With these initiatives and the measures below I’m confident that we have mitigated the identified deficiencies. Compliance is by nature never done. We will now continue our investigation as part of the continuous operational risk and compliance work, and we will continue to invest in and strengthen our compliance functions.
Summary of measures taken by Nordea
• Nordea will apply stricter governance of Nordea Bank S.A. in Luxembourg (NBSA) and integrate NBSA into the Nordic organisation while also respecting the legal and governance responsibility of the board and management of NBSA. The decision to integrate NBSA into the Private Banking organisation is to ensure a consistent implementation of policies and secure a fully compliant culture. NBSA will have a new board composition also including an external board member and internal control functions will be strengthened. A strategy and risk review of NBSA will also be conducted in respect of the jurisdictions where our customers are present and considering, among other things, relevant Nordic business relations criteria. The likely outcome will be a more limited scope going forward.
• NBSA has taken immediate action and blocked the accounts where suspicious indications were found. This goes for the 68 cases highlighted by Group Compliance. We are in accordance with our policies investigating these accounts further to obtain reasonable comfort that customers comply with relevant rules for declaration and taxation. Otherwise their accounts will be closed.
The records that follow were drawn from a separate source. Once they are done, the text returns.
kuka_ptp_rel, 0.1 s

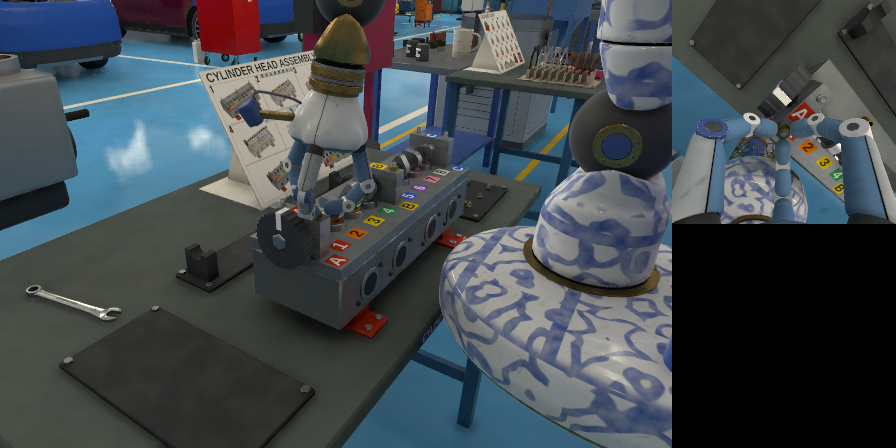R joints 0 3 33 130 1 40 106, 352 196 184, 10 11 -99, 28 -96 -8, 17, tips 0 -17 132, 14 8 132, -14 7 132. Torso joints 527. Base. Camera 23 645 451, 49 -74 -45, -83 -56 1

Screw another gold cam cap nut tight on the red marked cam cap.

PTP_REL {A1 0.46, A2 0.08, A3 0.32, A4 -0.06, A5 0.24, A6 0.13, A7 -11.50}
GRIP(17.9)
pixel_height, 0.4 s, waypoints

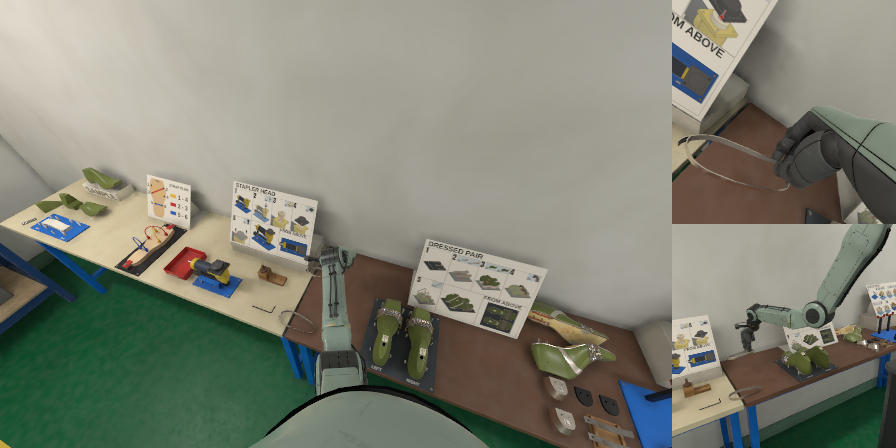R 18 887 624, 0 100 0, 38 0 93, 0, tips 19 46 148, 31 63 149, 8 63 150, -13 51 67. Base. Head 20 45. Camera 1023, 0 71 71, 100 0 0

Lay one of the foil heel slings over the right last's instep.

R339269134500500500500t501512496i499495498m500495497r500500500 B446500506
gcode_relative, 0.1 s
Even if an account will be closed NBSA will still fulfil its reporting obligations under the OECD’s Common Reporting Standard (CRS).
• Nordic Private Banking customers will also be handled without delay to verify that documentation is complete.
• Nordea will strengthen its tax policy on customer advice for the Nordea Group.
• NBSA will immediately ensure that the required KYC data are provided.
• Nordea will say no to all new company structures where the business purpose is not clear.
• NBSA will enforce new, stricter criteria for existing and new customers having offshore structures. As a consequence the number of customers with offshore structures will be significantly reduced. Offshore structures will not be allowed unless the CRS can be fully applied to the ultimate beneficial owner of the offshore structure, allowing automatic exchange of information between tax authorities. New criteria also include clarified requirements regarding documentation to support sufficient evidence of tax compliance, board of directors, acceptable jurisdictions, etc. All current offshore structure customers at NBSA will now be reviewed based on these clarified requirements, and also from a KYC and tax perspective. If not deemed acceptable, the customer relationship will be terminated. This review will be finalised by the end of 2016.
• NBSA will no longer assist customers with the administration of offshore structures neither with the law firm Mossack Fonseca based in Panama nor with other corporate service providers. As previously stated, all of our interaction with Mossack Fonseca is currently being discontinued and is expected to be completely discontinued by the end of the year.
• Nordea will promptly take action on all the recommendations in the report.
• Nordea will continue to strengthen competencies and resources in control functions in the Group and NBSA.